“Why is the auto industry considered an oligopoly?” this is a question many ask who are interested in the auto industry. An auto is usually a complex and very expensive vehicle that are controlled by one company. The reason for this limited market is because of the high cost of manufacturing the vehicle. Since there are only a limited number of companies that can produce automobiles, they have developed rules and structures through which they are able to control the supply of automobiles to the public at affordable prices.
Why is the automobile industry considered to be considered a pure monopoly?
A pure monopoly is a situation where the price of a product or service is set by a single competitor instead of being competitively regulated by a regulated market. Why is this important to know? Most consumers believe that price competition is good because it forces providers to lower their prices to ensure that they receive a return on investment. The problem with this belief is that it is based on the assumption that there is a free market where providers are forced to compete with each other.
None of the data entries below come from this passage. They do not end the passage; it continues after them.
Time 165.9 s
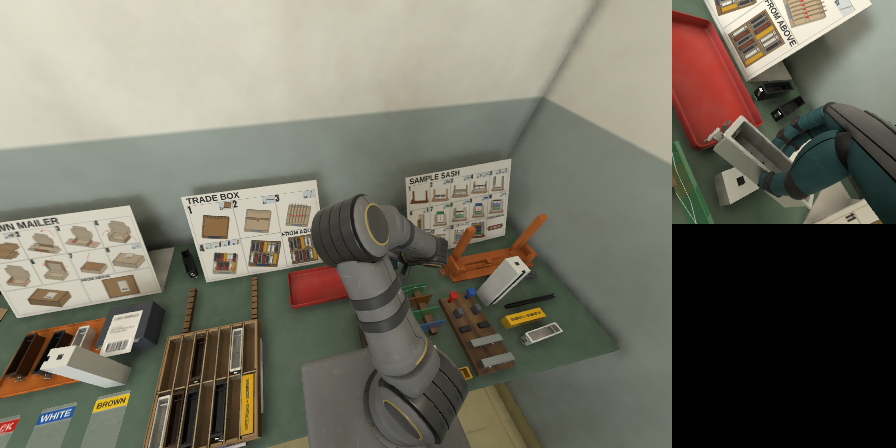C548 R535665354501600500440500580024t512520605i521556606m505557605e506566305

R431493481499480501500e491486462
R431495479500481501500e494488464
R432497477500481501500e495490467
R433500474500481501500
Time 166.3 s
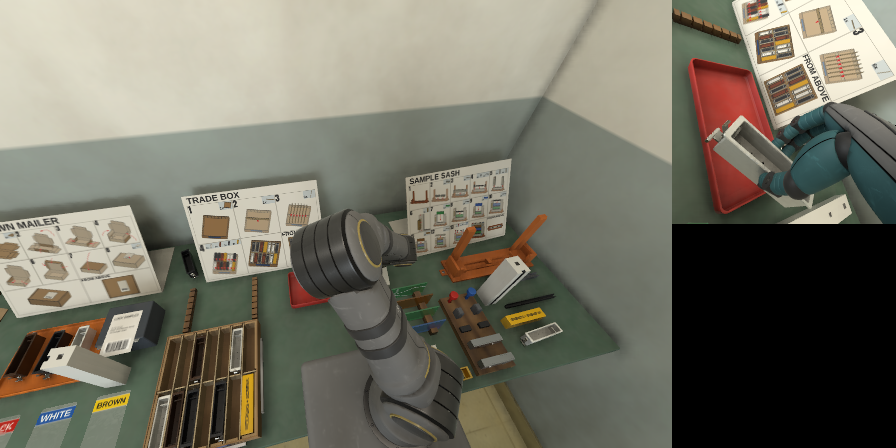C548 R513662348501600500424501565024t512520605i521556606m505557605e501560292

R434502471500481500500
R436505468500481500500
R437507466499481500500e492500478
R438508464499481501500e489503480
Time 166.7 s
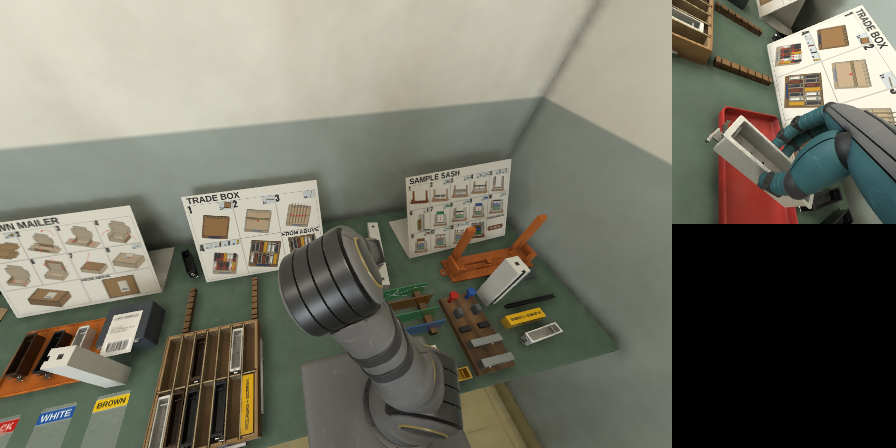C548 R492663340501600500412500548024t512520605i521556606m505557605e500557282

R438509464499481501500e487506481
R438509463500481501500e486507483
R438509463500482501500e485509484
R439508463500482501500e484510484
In order to understand: why the auto industry is considered a pureopoly, it is necessary to examine the reasons that monopoly prices occur. The first reason that this occurs is because there are not enough competitors in the industry. It is nearly impossible for two companies to start a competing business without first establishing an obvious technological monopoly. For instance, it is nearly impossible for two companies to start a car repair shop that specializes in only one type of vehicle without establishing a technological monopoly. Therefore, the existing technological monopoly ensures that there are not enough competitors to make it to the consumer market without creating substantial barriers to entry.
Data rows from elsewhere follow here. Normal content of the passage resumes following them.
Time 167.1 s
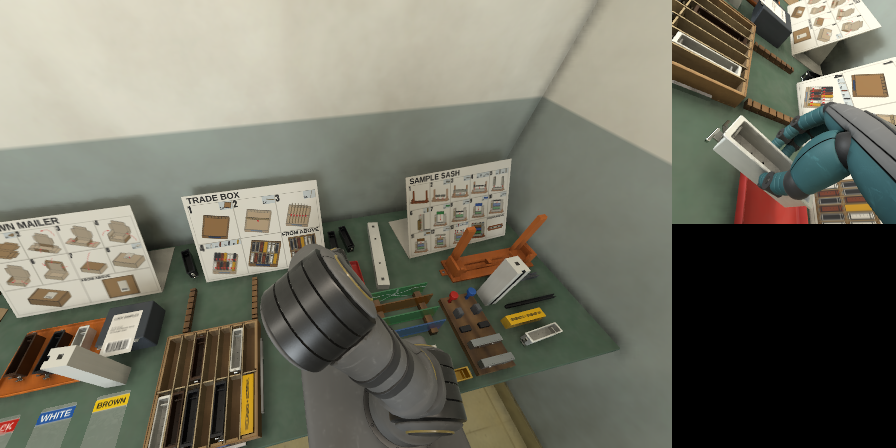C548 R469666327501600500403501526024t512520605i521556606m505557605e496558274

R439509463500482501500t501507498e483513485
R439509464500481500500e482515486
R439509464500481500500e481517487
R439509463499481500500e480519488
How does this affect the way that consumers purchase cars?
The way that consumers purchase cars directly results in the monopoly created by a consumers’ market. If there are not enough manufacturers in a market, consumers will not be able to obtain a car through any means other than being provided with the option to choose from a limited number of manufacturers. Since purchasing a car through a manufacturer increases the company’s profits, it becomes easy for a manufacturer to become established and grow into a substantial market share. Without establishing a technological monopoly, the auto industry would experience a much lower level of competition and higher costs of production.
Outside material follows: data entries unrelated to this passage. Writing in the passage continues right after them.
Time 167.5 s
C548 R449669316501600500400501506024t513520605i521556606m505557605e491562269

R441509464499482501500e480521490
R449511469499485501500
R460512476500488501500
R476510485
The second reason: why the industry is considered a pure monopoly involves the fact that there are a few key players in the industry. Although there are many distributors and manufacturers in the industry, it is rare that there are enough of them to create a significant level of competition. Without having to rely on distributors or manufacturers to provide the company with raw materials and labor, a company can rely on a limited number of sales outlets to provide the final touches to their products. Without these last-minute, last-chance purchases, a company relies on its reputation and image to generate new sales.
The third reason: why the industry is considered an oligopoly is that it has significant barriers to entry. Oligopoly creates significant cost savings by preventing over-supply and reducing distribution costs. However, these savings are usually passed on to customers through reduced pricing or increased product features. Without having to rely on major distributors and manufacturers, a small company has no need to incur significant overhead costs to establish a competitive edge.
In the end, it is the lack of overhead costs that creates the ability for the industry to offer consumers the lowest prices in the industry.